Ludwigsburg, Germany - A team of French researchers has
uncovered more than 2,500 sites in Ukraine where executions were
carried out under the German World War II occupation, according to a
report released Thursday.
The team has researched 700 sites where executions by shooting
took place, with the number of victims ranging from five to 100,000.
The total killed - many of them Jews - remains unknown. According
to estimates, around 1.5 million Jews were murdered in Ukraine during
the German occupation.
Seven years ago, a research team under the French priest Patrick
Debois, whose grandfather died as a prisoner-of-war in Ukraine, began
probing the death sites.
They work by interviewing eyewitnesses, as well as by evaluating
archaeological and forensic evidence. The work is 60-per-cent funded
by the French Shoah Foundation.
At the beginning of the month, the Simon Wiesenthal Centre
criticized Germany for not doing enough to apprehend war criminals.

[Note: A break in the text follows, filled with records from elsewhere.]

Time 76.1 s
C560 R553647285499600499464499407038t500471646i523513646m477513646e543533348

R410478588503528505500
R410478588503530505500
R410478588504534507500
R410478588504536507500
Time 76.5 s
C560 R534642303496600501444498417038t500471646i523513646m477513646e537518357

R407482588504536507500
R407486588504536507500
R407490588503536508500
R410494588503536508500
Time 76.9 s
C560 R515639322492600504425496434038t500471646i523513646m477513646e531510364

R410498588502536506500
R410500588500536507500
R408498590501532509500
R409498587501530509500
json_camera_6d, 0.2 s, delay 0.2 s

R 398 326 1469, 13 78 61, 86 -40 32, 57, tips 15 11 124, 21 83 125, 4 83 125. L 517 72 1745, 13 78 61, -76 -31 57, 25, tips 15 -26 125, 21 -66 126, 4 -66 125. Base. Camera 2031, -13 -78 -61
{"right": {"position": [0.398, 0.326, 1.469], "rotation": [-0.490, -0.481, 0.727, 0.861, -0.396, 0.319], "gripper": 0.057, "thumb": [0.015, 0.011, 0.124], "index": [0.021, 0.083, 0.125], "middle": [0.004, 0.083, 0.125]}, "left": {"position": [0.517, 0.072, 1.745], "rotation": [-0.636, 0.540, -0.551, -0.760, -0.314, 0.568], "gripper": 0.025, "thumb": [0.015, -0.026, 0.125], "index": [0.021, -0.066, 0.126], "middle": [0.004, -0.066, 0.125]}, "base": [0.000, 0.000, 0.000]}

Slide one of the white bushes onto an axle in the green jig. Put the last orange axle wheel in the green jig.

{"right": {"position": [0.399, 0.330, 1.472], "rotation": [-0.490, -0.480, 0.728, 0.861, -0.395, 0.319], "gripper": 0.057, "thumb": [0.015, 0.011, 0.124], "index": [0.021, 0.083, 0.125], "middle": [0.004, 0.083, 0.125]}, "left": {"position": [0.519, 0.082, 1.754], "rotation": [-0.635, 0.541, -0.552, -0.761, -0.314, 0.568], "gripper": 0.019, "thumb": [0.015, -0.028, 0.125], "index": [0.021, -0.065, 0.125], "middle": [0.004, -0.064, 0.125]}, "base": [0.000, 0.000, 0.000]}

Kurt Schrimm, who heads the special prosecutions office in
Ludwigsburg in south-western Germany, said the slowing pace was
related to the scarcity of legally acceptable evidence 62 years after
the end of World War II.
'That evidence exists only in cases that are few and far between,'
he told Deutsche Presse-Agentur dpa in an interview. Often important
documents were missing or witnesses had died of old age.
'We are doing as much as we can,' said Schrimm, adding that it was
unfair to compare his work to that of the US Office of Special
Investigations which unmasks European immigrants suspected of crimes
during World War II.
The Wiesenthal centre, founded in 1977 and named after the late
'Nazi hunter' Simon Wiesenthal, is based in Los Angeles.